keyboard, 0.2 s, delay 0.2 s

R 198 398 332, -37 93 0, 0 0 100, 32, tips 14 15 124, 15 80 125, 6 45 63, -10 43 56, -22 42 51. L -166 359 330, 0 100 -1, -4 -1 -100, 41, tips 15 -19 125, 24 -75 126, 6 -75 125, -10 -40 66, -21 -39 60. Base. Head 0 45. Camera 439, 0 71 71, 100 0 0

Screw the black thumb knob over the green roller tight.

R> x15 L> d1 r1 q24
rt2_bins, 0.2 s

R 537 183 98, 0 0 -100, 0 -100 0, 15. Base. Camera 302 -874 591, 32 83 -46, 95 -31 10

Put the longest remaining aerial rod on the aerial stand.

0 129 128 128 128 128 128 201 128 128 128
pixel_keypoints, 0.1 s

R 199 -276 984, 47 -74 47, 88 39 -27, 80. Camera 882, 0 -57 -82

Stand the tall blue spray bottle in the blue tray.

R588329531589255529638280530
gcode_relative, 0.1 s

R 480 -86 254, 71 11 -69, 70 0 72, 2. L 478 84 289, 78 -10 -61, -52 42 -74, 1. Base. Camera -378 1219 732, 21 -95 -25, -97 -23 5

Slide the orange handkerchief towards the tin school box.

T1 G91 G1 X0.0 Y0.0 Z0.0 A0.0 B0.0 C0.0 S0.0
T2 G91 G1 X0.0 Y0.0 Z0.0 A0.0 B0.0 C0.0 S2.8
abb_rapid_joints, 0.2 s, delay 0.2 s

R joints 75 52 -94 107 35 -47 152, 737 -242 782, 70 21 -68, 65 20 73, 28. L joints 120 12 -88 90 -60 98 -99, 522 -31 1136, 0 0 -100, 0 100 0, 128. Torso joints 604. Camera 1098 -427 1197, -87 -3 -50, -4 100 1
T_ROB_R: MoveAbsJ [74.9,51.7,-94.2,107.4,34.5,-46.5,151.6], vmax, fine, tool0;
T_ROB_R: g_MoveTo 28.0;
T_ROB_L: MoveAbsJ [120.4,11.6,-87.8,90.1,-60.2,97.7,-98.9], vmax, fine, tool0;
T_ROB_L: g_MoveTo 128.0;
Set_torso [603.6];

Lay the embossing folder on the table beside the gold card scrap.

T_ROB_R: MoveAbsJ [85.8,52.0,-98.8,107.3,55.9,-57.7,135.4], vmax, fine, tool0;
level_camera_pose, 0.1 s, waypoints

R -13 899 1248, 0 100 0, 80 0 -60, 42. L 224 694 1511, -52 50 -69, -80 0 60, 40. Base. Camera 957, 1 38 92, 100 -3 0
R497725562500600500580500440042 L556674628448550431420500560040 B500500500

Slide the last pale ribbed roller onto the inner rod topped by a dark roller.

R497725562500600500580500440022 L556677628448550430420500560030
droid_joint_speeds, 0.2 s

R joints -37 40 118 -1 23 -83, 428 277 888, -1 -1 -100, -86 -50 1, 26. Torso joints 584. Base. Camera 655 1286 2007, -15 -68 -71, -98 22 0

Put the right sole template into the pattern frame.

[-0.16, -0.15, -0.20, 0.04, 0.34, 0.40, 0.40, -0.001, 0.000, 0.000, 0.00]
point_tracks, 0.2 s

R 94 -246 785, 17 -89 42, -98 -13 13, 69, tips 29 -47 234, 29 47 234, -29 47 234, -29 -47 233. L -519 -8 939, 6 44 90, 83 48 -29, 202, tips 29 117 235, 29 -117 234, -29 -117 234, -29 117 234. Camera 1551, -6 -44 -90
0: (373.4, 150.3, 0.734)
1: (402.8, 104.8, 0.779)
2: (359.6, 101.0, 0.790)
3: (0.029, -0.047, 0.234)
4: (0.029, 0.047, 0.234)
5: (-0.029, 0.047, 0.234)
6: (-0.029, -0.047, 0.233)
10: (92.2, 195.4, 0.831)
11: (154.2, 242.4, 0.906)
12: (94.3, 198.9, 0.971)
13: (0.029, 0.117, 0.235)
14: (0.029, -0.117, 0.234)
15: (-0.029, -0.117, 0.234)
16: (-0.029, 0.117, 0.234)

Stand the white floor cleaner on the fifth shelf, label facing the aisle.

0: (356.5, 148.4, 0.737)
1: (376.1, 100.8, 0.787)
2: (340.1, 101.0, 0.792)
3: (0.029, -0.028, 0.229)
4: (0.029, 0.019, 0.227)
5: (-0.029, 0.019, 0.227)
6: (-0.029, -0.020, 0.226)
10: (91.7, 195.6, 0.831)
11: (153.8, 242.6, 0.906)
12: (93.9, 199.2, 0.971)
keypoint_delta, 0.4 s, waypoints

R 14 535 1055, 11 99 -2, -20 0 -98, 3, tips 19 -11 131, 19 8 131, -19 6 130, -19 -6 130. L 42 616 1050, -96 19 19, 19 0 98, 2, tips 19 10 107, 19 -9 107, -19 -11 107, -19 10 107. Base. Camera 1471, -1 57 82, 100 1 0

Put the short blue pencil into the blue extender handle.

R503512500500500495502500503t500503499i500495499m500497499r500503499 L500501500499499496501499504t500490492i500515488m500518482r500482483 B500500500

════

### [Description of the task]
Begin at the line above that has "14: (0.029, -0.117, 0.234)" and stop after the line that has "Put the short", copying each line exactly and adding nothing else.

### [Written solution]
14: (0.029, -0.117, 0.234)
15: (-0.029, -0.117, 0.234)
16: (-0.029, 0.117, 0.234)

Stand the white floor cleaner on the fifth shelf, label facing the aisle.

0: (356.5, 148.4, 0.737)
1: (376.1, 100.8, 0.787)
2: (340.1, 101.0, 0.792)
3: (0.029, -0.028, 0.229)
4: (0.029, 0.019, 0.227)
5: (-0.029, 0.019, 0.227)
6: (-0.029, -0.020, 0.226)
10: (91.7, 195.6, 0.831)
11: (153.8, 242.6, 0.906)
12: (93.9, 199.2, 0.971)
keypoint_delta, 0.4 s, waypoints

R 14 535 1055, 11 99 -2, -20 0 -98, 3, tips 19 -11 131, 19 8 131, -19 6 130, -19 -6 130. L 42 616 1050, -96 19 19, 19 0 98, 2, tips 19 10 107, 19 -9 107, -19 -11 107, -19 10 107. Base. Camera 1471, -1 57 82, 100 1 0

Put the short blue pencil into the blue extender handle.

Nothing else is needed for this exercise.